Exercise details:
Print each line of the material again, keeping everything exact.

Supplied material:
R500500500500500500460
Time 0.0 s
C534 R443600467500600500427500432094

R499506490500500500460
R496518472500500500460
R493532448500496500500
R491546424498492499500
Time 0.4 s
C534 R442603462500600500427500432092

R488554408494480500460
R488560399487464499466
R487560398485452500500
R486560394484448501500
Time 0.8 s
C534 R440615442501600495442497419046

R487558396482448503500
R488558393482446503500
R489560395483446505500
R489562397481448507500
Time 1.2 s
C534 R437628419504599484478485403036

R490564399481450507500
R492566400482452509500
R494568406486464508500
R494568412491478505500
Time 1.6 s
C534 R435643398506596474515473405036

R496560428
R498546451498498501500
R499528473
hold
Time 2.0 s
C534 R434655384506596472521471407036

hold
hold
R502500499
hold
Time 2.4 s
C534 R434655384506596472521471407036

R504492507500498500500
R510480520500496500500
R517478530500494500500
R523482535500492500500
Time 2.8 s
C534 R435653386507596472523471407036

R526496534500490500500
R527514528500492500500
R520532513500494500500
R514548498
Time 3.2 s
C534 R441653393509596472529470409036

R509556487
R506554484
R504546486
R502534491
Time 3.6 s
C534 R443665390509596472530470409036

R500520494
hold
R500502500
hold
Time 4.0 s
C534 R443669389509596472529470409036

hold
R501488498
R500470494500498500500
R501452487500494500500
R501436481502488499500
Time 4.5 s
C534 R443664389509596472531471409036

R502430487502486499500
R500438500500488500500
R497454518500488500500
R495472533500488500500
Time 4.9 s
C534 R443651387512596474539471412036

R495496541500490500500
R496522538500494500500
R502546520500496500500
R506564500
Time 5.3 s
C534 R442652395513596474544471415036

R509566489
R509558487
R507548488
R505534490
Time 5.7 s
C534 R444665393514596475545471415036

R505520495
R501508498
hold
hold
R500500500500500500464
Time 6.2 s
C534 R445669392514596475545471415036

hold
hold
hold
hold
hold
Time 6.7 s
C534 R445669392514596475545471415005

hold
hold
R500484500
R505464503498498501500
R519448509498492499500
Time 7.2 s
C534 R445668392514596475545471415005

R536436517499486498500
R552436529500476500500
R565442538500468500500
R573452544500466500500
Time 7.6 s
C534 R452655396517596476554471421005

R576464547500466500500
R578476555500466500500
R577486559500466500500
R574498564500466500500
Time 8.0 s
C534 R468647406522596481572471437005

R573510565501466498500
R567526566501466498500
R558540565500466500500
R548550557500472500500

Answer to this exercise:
R500500500500500500460
Time 0.0 s
C534 R443600467500600500427500432094

R499506490500500500460
R496518472500500500460
R493532448500496500500
R491546424498492499500
Time 0.4 s
C534 R442603462500600500427500432092

R488554408494480500460
R488560399487464499466
R487560398485452500500
R486560394484448501500
Time 0.8 s
C534 R440615442501600495442497419046

R487558396482448503500
R488558393482446503500
R489560395483446505500
R489562397481448507500
Time 1.2 s
C534 R437628419504599484478485403036

R490564399481450507500
R492566400482452509500
R494568406486464508500
R494568412491478505500
Time 1.6 s
C534 R435643398506596474515473405036

R496560428
R498546451498498501500
R499528473
hold
Time 2.0 s
C534 R434655384506596472521471407036

hold
hold
R502500499
hold
Time 2.4 s
C534 R434655384506596472521471407036

R504492507500498500500
R510480520500496500500
R517478530500494500500
R523482535500492500500
Time 2.8 s
C534 R435653386507596472523471407036

R526496534500490500500
R527514528500492500500
R520532513500494500500
R514548498
Time 3.2 s
C534 R441653393509596472529470409036

R509556487
R506554484
R504546486
R502534491
Time 3.6 s
C534 R443665390509596472530470409036

R500520494
hold
R500502500
hold
Time 4.0 s
C534 R443669389509596472529470409036

hold
R501488498
R500470494500498500500
R501452487500494500500
R501436481502488499500
Time 4.5 s
C534 R443664389509596472531471409036

R502430487502486499500
R500438500500488500500
R497454518500488500500
R495472533500488500500
Time 4.9 s
C534 R443651387512596474539471412036

R495496541500490500500
R496522538500494500500
R502546520500496500500
R506564500
Time 5.3 s
C534 R442652395513596474544471415036

R509566489
R509558487
R507548488
R505534490
Time 5.7 s
C534 R444665393514596475545471415036

R505520495
R501508498
hold
hold
R500500500500500500464
Time 6.2 s
C534 R445669392514596475545471415036

hold
hold
hold
hold
hold
Time 6.7 s
C534 R445669392514596475545471415005

hold
hold
R500484500
R505464503498498501500
R519448509498492499500
Time 7.2 s
C534 R445668392514596475545471415005

R536436517499486498500
R552436529500476500500
R565442538500468500500
R573452544500466500500
Time 7.6 s
C534 R452655396517596476554471421005

R576464547500466500500
R578476555500466500500
R577486559500466500500
R574498564500466500500
Time 8.0 s
C534 R468647406522596481572471437005

R573510565501466498500
R567526566501466498500
R558540565500466500500
R548550557500472500500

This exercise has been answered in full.